В доме новые гости: родители Жиля.
Пьер (домашнее имя Дади) немного моложе дяди Поля, а Габриэль — тети Эдме. Эти две пожилые пары друг на друга непохожи, особенно дамы. Тетю Эдме с ее маленькими, широкими, лишенными украшений руками так и видишь в саду (копает, подрезает, поливает) или на кухне — поверх платья фартук с карманами, помешивает в кастрюле, пробует, подливает, подсыпает. Что касается Габриэль с ее золотыми украшениями и элегантными, обманчиво простыми летними туалетами, ее легко себе представить среди дам, приглашенных на очередной показ моделей у Кристиана Диора. Это не значит, однако, что Габриэль ведет беспечную жизнь богатой дамы. Богатство когда-то было, его уже нет, от него осталась лишь хорошая квартира в хорошем парижском квартале. Габриэль от хозяйственных забот не избавлена, стряпает, и убирает, и покупает. Но это где-то за кадром. Вид у Габриэль такой, будто она далека от прозы жизни и всегда пребывала в долине роз. Начитанная, образованная. Следит за прессой. Если для тети Эдме наша жизнь так загадочна, что и вопросов не возникает, то у Габриэль какие-то представления имеются, вопросы появляются, ну, несколько поверхностные, светским тоном задаваемые — но появляются. Стройна, подтянута, подвижна, рыжевата, белокожа (руки в веснушках), и всегда эта сияющая улыбка, эта западная светская улыбка, а что за ней — неизвестно. Кое-что, впрочем, известно: роль свекрови выполняет блистательно. Тактична, ни во что не вмешивается и всегда готова, бросив все свои дела, по первому намеку прийти на помощь Веронике.
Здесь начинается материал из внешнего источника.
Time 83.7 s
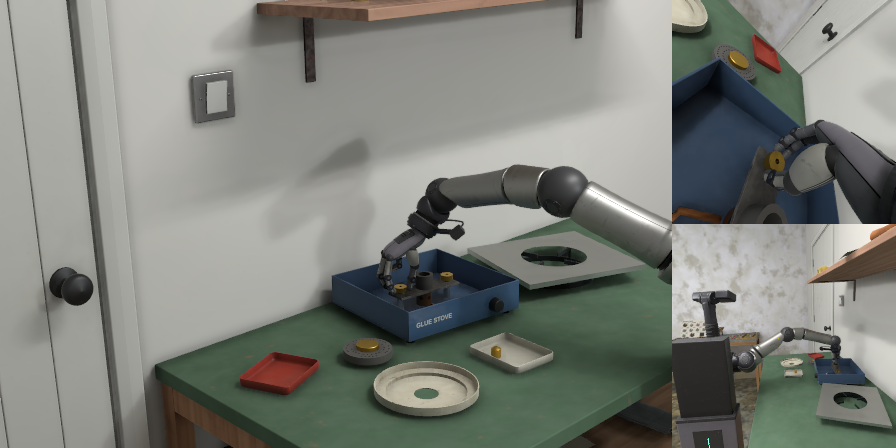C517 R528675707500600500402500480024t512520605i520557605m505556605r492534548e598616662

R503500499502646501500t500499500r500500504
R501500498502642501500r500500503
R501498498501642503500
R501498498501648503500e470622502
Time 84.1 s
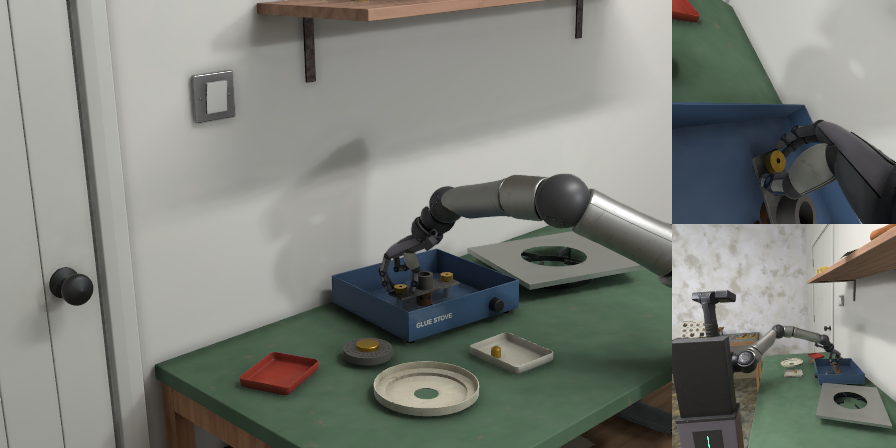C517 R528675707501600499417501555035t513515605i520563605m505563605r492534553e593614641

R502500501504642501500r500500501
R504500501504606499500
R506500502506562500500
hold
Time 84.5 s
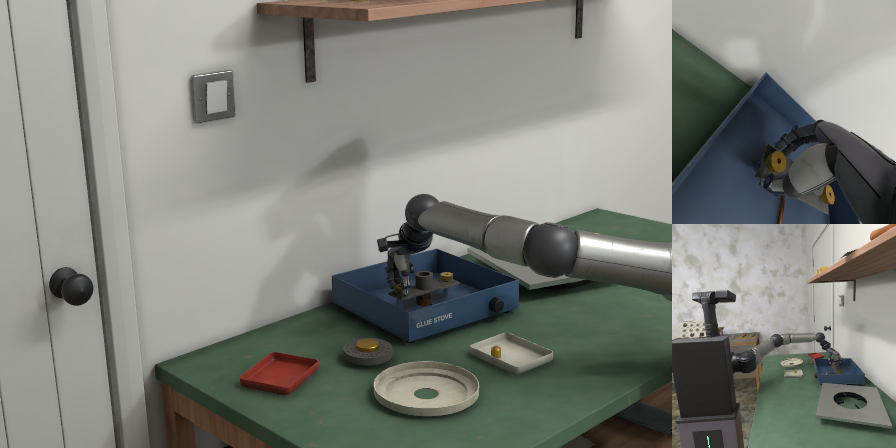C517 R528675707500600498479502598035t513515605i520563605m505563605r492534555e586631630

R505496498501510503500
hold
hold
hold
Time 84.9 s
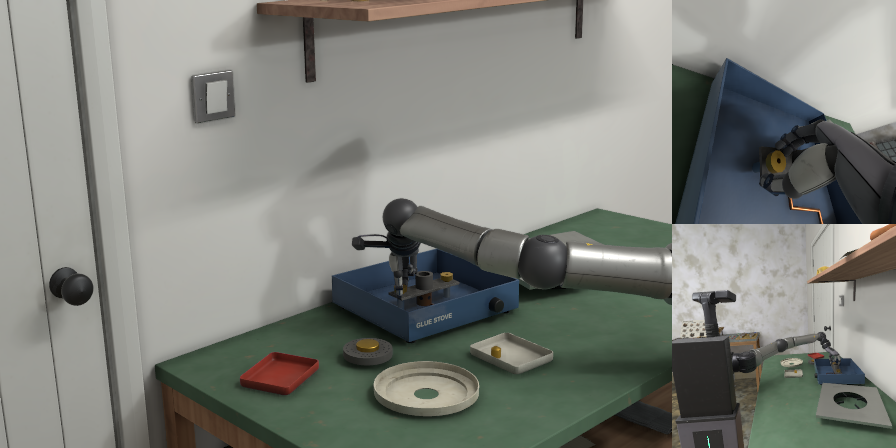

Ее муж Дади ростом высок (но ниже дяди Поля и в плечах шире), немногословен, очень добродушен, одет всегда как картинка.
Мне очень нравится слушать, как Габриэль говорит с детьми. Без сюсюканья, серьезно, уважительно, как с равными. И никаких окриков, никаких замечаний, если упрек, то в форме вопроса: «Ты не находишь, что этого делать не следует?» И вообще мне нравится слушать Габриэль: прекрасный литературный язык, прекрасная дикция, каждое слово понятно — это говорит мое уходящее поколение, как бы оно, уйдя, не унесло с собой и этот язык! Когда между собой разговаривают молодые французы (бешеный темп, жаргонные словечки), я половины не понимаю, я прихожу в отчаяние. Господи, сколько же времени и сил убито на овладение этим языком, и все напрасно, и я — бездарна! Но вот заговорили пожилые французы, и мне понятно все, и можно жить, уважая себя.
Две эти пары объединяет любовь к внукам и еще — Алжир: и те и другие провели там детство и молодость. Живучи там, знакомы не были, но воспоминания об Алжире — неисчерпаемая тема их бесед.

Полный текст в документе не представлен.